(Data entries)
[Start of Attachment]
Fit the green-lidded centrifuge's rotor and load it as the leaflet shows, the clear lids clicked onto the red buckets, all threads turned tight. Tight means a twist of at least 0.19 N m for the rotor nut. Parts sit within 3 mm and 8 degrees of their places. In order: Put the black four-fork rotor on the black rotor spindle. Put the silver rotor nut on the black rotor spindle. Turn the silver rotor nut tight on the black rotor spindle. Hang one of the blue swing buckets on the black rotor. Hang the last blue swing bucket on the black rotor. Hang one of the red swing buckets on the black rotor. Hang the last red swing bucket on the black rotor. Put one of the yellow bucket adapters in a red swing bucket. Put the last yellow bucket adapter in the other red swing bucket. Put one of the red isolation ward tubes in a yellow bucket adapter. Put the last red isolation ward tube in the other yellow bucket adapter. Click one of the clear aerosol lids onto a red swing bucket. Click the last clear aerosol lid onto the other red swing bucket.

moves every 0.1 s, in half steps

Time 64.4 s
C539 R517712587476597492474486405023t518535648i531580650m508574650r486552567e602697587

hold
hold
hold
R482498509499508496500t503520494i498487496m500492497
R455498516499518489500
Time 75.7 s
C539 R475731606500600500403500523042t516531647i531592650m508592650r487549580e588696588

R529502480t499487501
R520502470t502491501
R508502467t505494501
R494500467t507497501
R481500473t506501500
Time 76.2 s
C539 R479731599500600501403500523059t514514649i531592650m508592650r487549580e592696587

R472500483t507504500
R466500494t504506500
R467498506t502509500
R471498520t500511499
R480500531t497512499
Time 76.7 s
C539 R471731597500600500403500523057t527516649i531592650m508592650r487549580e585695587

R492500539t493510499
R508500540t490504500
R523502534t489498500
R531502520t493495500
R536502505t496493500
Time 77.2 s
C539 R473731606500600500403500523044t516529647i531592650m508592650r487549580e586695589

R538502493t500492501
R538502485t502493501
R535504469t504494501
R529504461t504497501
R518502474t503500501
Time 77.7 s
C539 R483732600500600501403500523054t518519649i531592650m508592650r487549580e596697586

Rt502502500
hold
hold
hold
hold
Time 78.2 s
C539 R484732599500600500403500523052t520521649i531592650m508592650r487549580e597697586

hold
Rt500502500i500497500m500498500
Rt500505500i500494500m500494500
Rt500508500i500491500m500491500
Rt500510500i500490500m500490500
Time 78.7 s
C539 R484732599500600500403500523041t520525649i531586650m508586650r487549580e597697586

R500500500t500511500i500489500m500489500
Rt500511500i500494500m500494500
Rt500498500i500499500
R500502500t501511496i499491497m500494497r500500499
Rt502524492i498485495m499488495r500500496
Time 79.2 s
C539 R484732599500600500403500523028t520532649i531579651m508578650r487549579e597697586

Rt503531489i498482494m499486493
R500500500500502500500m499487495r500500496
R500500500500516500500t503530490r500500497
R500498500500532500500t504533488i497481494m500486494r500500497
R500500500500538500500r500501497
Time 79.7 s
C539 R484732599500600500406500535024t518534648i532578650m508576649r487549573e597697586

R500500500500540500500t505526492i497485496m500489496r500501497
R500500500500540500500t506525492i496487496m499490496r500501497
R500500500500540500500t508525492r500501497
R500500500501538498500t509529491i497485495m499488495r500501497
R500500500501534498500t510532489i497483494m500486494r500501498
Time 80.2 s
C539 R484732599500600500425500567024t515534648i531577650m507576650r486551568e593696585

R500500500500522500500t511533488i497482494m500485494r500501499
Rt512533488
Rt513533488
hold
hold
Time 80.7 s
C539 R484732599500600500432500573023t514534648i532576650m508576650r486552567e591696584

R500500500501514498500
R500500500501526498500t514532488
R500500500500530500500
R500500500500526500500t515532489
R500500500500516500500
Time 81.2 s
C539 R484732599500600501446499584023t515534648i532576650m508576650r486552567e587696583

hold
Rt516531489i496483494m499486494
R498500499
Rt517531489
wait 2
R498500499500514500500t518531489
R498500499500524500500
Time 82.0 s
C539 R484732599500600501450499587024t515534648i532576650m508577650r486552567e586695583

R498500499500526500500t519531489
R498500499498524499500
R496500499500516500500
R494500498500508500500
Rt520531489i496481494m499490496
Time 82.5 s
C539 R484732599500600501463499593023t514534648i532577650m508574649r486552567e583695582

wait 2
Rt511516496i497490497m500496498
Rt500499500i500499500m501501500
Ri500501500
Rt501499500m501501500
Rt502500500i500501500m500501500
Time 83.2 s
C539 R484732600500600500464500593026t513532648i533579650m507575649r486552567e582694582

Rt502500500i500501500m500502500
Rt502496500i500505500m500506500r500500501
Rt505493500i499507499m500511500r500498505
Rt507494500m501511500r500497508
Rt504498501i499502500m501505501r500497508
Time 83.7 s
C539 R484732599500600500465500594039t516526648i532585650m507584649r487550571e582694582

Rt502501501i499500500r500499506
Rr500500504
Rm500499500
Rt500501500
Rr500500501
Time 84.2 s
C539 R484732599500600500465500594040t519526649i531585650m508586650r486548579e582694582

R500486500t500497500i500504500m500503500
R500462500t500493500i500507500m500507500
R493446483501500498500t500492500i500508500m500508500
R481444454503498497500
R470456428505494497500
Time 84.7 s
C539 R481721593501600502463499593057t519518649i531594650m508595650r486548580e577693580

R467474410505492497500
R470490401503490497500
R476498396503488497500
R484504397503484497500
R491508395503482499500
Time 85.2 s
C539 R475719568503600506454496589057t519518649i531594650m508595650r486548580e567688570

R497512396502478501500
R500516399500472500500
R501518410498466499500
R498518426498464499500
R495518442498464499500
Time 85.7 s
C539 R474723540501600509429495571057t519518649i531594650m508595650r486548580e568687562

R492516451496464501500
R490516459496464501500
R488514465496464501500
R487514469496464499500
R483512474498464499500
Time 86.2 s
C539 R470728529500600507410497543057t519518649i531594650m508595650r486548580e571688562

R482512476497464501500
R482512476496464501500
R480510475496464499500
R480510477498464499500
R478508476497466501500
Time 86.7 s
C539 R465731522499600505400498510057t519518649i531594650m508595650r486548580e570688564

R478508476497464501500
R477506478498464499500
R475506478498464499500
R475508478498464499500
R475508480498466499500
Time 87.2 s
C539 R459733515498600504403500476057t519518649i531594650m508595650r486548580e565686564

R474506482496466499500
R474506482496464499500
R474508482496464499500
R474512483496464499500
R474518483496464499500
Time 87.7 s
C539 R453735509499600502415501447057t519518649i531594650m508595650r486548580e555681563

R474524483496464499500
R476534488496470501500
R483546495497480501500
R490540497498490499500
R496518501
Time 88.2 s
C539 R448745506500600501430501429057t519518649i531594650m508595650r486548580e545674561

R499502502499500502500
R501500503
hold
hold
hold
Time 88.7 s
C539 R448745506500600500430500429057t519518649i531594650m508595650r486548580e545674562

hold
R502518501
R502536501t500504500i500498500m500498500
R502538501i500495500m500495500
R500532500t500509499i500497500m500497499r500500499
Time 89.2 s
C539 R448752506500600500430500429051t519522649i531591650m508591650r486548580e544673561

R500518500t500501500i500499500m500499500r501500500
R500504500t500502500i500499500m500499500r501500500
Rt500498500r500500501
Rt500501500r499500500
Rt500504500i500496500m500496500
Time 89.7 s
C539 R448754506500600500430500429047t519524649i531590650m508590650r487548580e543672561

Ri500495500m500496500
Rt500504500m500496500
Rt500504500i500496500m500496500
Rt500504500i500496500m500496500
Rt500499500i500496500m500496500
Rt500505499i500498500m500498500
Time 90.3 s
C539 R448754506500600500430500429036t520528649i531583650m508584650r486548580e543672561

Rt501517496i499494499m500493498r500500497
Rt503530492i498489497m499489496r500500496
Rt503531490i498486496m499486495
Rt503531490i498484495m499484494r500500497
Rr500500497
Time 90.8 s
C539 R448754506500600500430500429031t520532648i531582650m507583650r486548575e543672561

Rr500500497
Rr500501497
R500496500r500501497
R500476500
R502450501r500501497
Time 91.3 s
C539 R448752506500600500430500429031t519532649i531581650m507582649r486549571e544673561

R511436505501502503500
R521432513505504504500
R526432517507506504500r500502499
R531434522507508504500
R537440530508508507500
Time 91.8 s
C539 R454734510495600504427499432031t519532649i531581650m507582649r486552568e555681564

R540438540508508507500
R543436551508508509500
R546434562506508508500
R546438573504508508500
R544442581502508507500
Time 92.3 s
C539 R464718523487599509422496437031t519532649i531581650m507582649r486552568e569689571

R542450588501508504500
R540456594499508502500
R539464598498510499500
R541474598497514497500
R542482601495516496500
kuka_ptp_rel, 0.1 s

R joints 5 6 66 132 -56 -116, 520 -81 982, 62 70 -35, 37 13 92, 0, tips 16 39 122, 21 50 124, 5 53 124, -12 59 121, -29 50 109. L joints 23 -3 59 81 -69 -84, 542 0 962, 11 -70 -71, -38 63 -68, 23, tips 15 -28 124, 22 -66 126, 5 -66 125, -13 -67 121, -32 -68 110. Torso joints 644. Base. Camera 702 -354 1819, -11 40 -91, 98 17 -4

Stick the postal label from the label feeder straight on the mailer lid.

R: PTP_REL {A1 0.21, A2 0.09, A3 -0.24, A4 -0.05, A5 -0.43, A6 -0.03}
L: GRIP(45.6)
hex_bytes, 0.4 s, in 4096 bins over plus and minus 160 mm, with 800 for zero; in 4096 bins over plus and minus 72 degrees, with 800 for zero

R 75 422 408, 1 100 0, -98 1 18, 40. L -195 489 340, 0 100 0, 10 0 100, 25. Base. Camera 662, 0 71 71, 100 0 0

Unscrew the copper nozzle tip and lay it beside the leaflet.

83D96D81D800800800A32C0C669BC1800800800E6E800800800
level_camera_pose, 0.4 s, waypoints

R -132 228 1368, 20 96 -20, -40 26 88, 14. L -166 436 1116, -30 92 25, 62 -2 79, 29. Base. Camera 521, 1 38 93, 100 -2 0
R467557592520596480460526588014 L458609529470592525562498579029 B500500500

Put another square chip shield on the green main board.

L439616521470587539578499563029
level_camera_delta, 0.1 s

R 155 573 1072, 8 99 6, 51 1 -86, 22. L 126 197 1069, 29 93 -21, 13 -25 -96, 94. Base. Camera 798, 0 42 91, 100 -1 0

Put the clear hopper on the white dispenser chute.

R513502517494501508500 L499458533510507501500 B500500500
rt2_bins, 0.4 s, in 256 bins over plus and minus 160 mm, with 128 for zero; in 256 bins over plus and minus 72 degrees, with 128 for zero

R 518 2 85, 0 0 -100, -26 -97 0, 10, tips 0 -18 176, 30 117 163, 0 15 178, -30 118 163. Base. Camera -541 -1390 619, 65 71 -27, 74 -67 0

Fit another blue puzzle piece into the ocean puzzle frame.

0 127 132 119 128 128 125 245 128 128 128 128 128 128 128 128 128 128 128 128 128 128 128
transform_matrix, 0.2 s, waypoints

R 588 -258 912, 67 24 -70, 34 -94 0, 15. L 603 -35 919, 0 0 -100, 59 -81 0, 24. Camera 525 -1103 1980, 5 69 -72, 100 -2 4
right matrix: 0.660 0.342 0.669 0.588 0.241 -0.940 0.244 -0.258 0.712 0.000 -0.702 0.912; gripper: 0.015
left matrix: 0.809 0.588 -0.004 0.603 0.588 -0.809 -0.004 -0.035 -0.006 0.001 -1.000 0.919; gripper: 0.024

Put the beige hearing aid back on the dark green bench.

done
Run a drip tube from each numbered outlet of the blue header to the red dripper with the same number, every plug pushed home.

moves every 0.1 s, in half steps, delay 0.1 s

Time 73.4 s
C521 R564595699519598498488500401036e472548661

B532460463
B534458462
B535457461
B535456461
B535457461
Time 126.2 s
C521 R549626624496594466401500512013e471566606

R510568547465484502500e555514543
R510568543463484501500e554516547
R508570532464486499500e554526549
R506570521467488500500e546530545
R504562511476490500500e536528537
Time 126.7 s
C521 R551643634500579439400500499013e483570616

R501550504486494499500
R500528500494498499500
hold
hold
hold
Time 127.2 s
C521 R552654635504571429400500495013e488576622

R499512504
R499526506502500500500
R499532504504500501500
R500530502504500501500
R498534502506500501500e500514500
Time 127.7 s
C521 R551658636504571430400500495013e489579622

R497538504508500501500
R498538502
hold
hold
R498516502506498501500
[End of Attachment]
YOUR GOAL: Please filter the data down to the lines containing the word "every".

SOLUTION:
moves every 0.1 s, in half steps
Run a drip tube from each numbered outlet of the blue header to the red dripper with the same number, every plug pushed home.
moves every 0.1 s, in half steps, delay 0.1 s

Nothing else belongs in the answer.